Lucky for me, I was on very good terms with a number of my unit’s mechanics. When you’ve sung Lola and Hey Jude at the top of your lungs with a guy at 1:00 am on a Wednesday night, with a five-mile run waiting for you at 6:30, it tends to bring you together.

1. Human Resources 

(No Photos of human resource specialists were deemed interesting enough to include)

Anyone who works at a large corporation can tell you; human resources is a pain in the ass. This goes doubly for the Army. After all, it is a bureaucracy, and bureaucracies run on paperwork.

Human resource specialists are responsible for everything from delivering to processing awards, promotions, official reprimands and changes of duty stations to delivering the freaking mail, (Another one of those key components of morale) and as anyone who has spent more then 5 minutes in the Army will tell you, They are awful at their jobs.

Paperwork is lost constantly, which can mean (as happened to me personally) delayed vacations, or (as thankfully did not happen to me) delayed promotions.

As frustrating as these situations may be, you still can’t afford to blow your top when dealing with S1, because if you piss them off they’ll simply drag their feet all the more, and who’s going to stop them? Even your unit commander is afraid of them.

Instead, try to befriend at least one of the HR folks in your unit, they might still mess up your paperwork every now and again, but at least they’ll feel bad about screwing over a friend, and try to rectify the problem.

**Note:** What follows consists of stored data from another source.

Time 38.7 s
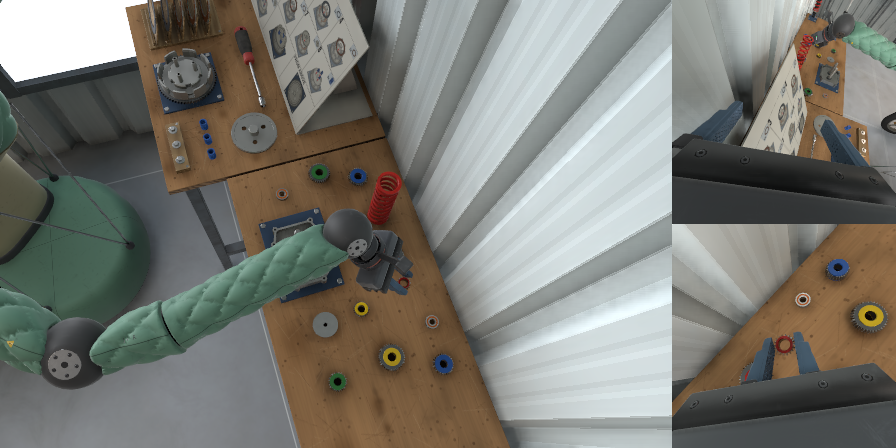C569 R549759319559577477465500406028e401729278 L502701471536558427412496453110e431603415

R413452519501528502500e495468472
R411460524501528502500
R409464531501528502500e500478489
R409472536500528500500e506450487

My in at the HR office was a young Kentuckian who lived on my floor at the barracks, who shared with me a love for cheap whiskey and Clint Eastwood. After a couple drunken weekends of Mexican stand offs and terrible Italian overdubbing, I had a friend and insurance against missing my next leave date. 

If you fail to befriend any of these people, because you are a social incompetent, the least you can do is make nice with the guy next to you, because god knows, if things get hairy, he’s the only one that will really matter.